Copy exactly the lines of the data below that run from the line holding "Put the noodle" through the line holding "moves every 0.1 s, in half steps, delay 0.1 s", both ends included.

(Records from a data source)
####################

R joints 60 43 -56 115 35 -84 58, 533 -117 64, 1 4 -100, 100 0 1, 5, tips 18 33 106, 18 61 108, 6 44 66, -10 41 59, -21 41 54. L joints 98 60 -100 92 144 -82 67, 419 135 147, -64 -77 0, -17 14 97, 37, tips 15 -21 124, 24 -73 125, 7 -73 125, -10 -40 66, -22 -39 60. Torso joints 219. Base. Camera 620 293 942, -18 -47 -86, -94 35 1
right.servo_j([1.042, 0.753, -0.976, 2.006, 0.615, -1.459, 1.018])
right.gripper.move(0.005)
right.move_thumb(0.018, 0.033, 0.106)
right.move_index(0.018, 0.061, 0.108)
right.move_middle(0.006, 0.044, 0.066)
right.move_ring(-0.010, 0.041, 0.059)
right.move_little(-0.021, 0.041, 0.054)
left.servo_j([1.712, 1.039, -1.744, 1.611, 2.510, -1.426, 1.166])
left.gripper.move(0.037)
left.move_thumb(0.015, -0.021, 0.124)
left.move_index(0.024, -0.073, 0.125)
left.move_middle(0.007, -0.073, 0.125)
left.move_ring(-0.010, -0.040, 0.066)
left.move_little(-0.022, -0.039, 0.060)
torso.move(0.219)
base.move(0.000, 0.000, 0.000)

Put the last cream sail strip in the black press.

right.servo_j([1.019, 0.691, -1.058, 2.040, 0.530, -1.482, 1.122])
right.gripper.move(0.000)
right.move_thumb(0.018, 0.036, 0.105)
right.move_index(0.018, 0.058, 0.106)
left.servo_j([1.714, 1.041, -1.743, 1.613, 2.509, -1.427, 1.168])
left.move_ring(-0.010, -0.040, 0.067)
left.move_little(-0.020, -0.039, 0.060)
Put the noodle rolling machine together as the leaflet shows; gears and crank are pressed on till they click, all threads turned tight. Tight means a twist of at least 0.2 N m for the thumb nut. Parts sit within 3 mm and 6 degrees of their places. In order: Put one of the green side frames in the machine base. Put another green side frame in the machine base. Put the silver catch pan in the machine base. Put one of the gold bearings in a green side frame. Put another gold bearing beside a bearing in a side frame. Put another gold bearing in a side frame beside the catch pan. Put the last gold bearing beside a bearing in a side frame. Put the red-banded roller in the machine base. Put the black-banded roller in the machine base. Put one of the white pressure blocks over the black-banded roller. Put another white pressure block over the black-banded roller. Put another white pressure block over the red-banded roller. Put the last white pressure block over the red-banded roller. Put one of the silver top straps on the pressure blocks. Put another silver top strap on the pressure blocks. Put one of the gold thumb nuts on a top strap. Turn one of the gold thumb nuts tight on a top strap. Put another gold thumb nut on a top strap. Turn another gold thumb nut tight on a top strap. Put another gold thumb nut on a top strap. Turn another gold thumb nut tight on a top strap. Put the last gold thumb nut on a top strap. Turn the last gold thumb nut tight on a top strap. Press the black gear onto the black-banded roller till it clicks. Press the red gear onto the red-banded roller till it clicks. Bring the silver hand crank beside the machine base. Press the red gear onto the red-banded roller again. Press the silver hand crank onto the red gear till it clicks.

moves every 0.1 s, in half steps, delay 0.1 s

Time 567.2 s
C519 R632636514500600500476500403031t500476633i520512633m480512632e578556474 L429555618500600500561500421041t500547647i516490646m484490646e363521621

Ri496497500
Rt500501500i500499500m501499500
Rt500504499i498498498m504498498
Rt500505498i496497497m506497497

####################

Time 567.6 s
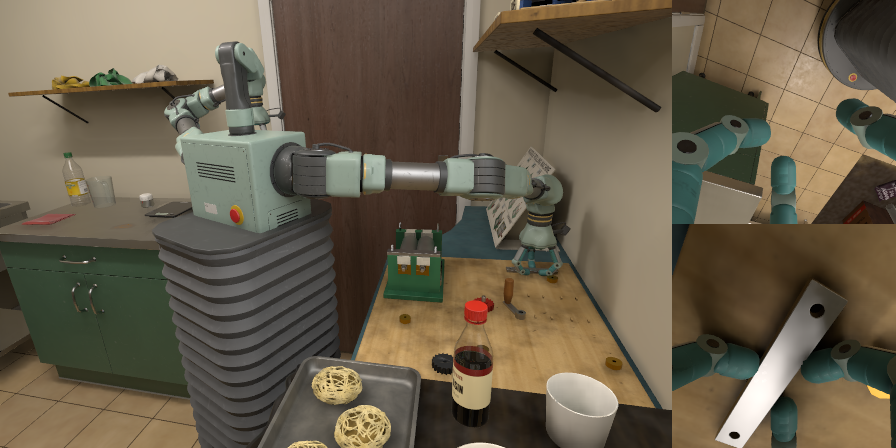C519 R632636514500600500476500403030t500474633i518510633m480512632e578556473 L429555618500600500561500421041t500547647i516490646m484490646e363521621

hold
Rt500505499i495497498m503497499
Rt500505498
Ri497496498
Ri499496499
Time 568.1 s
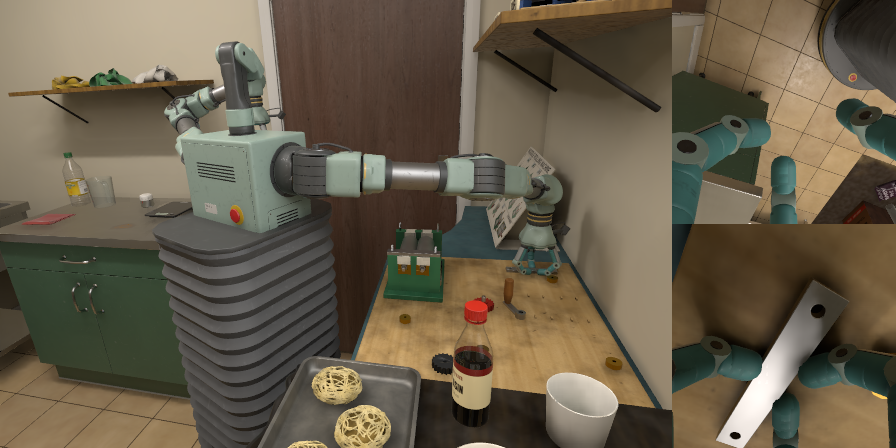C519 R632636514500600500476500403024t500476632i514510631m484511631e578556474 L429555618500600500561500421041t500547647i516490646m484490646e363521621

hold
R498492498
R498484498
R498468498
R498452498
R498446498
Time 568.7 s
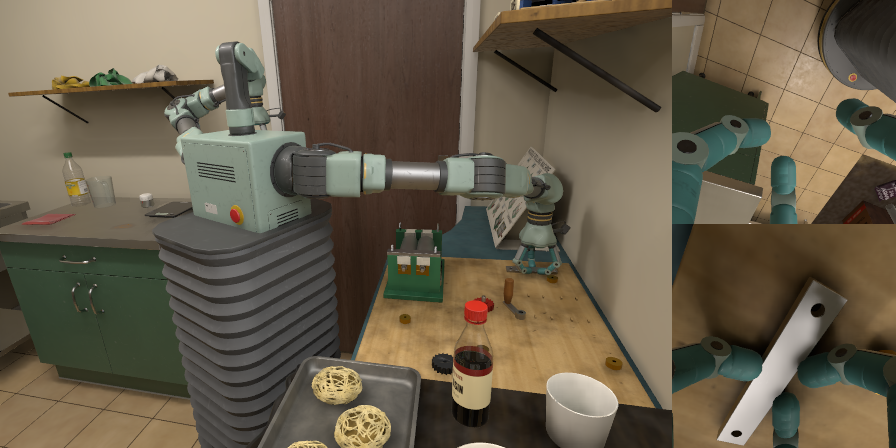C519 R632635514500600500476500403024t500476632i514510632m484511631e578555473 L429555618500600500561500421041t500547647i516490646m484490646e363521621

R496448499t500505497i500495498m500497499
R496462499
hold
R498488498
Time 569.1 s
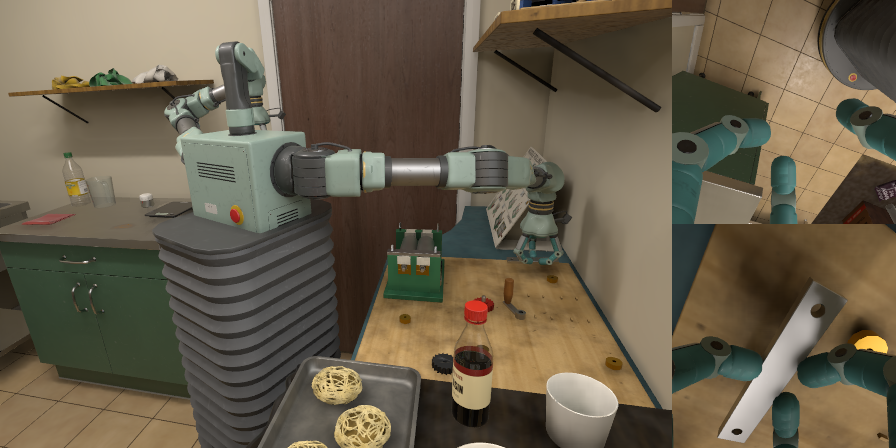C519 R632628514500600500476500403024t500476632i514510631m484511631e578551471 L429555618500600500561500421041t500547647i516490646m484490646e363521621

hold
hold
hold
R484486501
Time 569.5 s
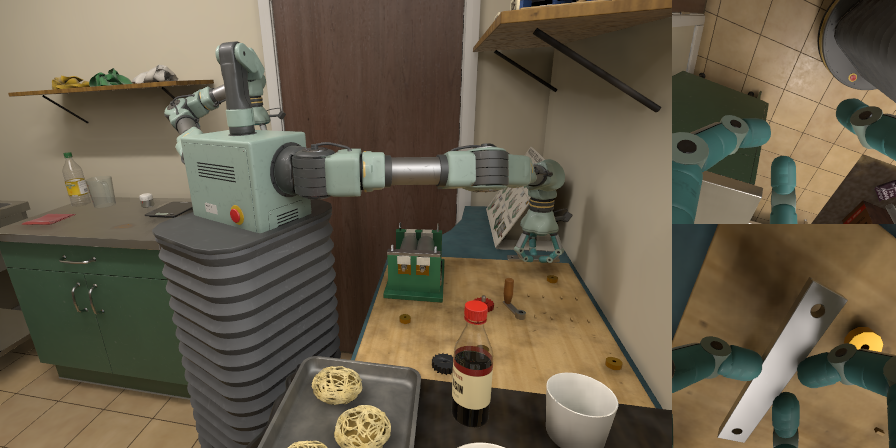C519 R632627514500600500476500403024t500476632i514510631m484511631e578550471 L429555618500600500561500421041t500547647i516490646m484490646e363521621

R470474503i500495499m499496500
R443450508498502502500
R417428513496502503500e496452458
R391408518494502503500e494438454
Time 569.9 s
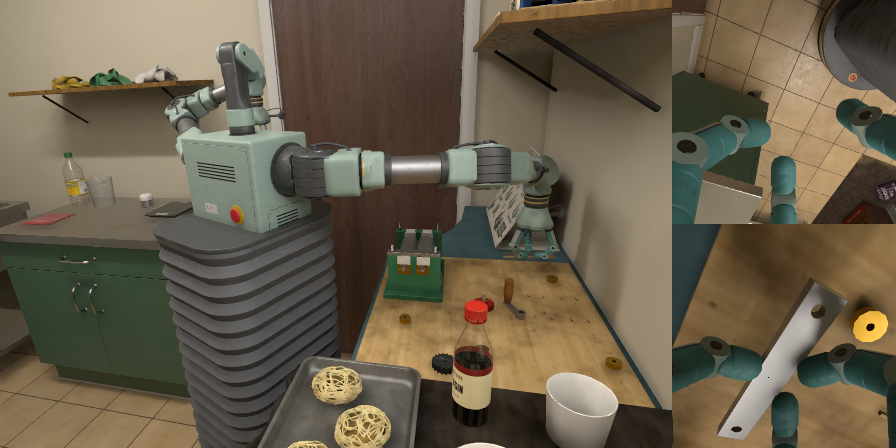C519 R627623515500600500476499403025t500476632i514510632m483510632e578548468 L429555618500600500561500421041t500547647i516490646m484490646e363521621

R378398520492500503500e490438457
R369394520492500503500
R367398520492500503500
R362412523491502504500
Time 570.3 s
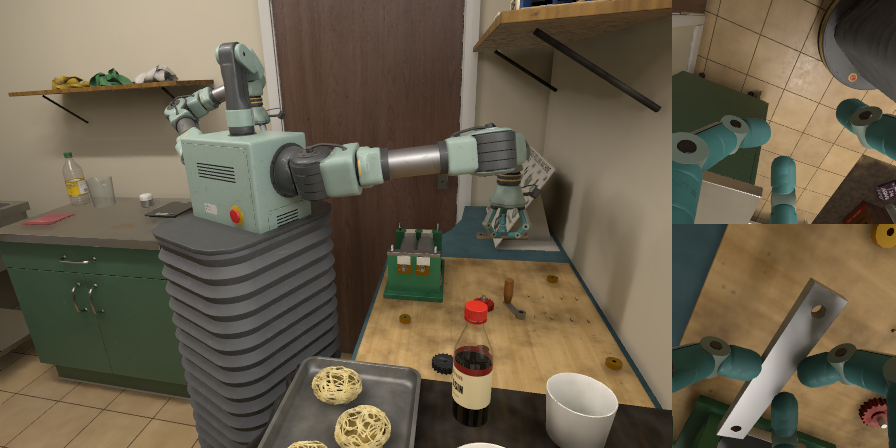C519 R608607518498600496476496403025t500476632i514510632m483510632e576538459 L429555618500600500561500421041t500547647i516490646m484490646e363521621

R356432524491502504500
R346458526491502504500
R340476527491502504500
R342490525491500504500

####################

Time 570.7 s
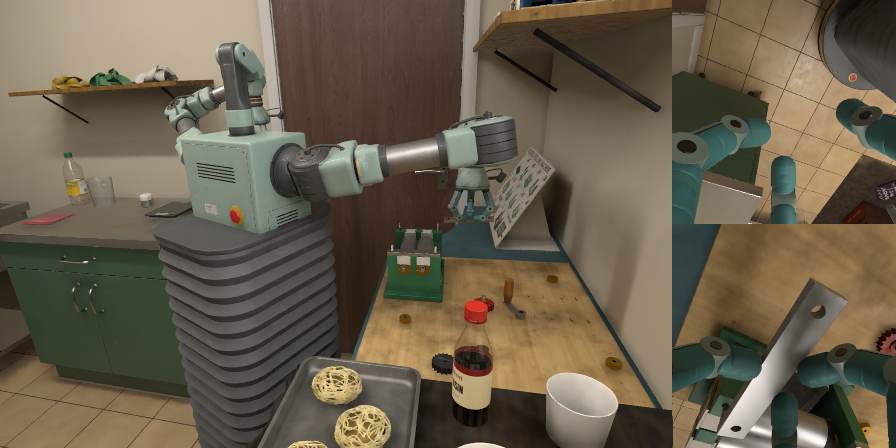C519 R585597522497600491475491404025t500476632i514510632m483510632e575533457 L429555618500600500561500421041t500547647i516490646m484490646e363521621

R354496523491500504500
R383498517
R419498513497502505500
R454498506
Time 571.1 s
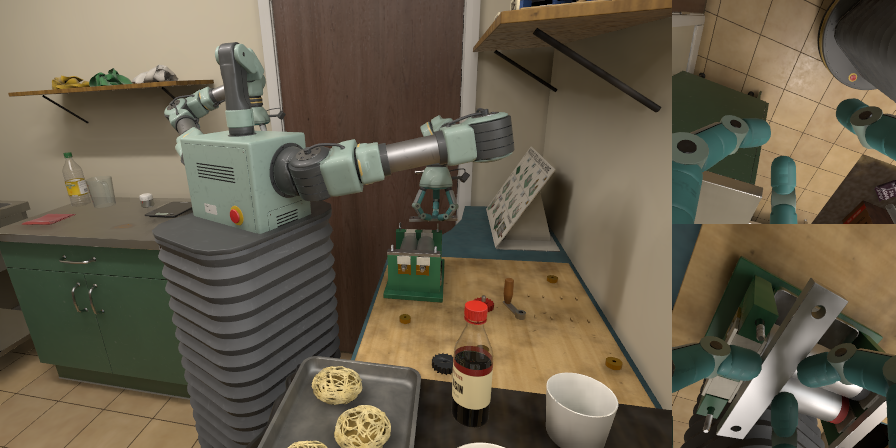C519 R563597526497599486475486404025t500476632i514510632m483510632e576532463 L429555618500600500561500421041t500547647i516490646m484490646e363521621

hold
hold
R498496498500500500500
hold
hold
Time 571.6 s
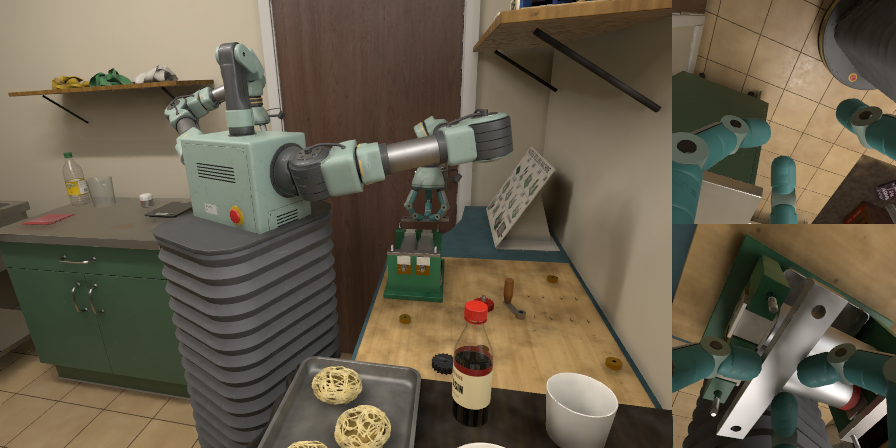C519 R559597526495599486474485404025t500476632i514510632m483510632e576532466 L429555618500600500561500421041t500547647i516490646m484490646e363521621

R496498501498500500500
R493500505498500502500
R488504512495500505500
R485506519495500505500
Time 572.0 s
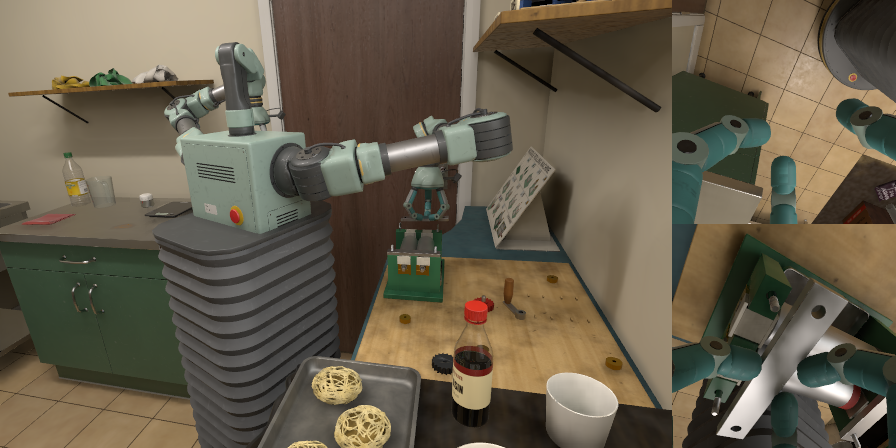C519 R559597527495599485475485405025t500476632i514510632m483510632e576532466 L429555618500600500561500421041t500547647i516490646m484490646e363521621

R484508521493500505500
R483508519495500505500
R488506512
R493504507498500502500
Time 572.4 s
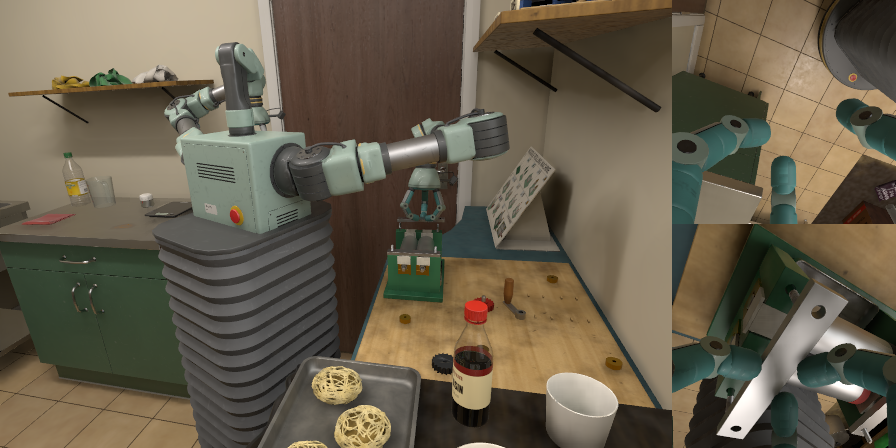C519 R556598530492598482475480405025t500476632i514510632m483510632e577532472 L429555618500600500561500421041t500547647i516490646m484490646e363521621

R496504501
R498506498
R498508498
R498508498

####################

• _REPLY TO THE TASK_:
Put the noodle rolling machine together as the leaflet shows; gears and crank are pressed on till they click, all threads turned tight. Tight means a twist of at least 0.2 N m for the thumb nut. Parts sit within 3 mm and 6 degrees of their places. In order: Put one of the green side frames in the machine base. Put another green side frame in the machine base. Put the silver catch pan in the machine base. Put one of the gold bearings in a green side frame. Put another gold bearing beside a bearing in a side frame. Put another gold bearing in a side frame beside the catch pan. Put the last gold bearing beside a bearing in a side frame. Put the red-banded roller in the machine base. Put the black-banded roller in the machine base. Put one of the white pressure blocks over the black-banded roller. Put another white pressure block over the black-banded roller. Put another white pressure block over the red-banded roller. Put the last white pressure block over the red-banded roller. Put one of the silver top straps on the pressure blocks. Put another silver top strap on the pressure blocks. Put one of the gold thumb nuts on a top strap. Turn one of the gold thumb nuts tight on a top strap. Put another gold thumb nut on a top strap. Turn another gold thumb nut tight on a top strap. Put another gold thumb nut on a top strap. Turn another gold thumb nut tight on a top strap. Put the last gold thumb nut on a top strap. Turn the last gold thumb nut tight on a top strap. Press the black gear onto the black-banded roller till it clicks. Press the red gear onto the red-banded roller till it clicks. Bring the silver hand crank beside the machine base. Press the red gear onto the red-banded roller again. Press the silver hand crank onto the red gear till it clicks.

moves every 0.1 s, in half steps, delay 0.1 s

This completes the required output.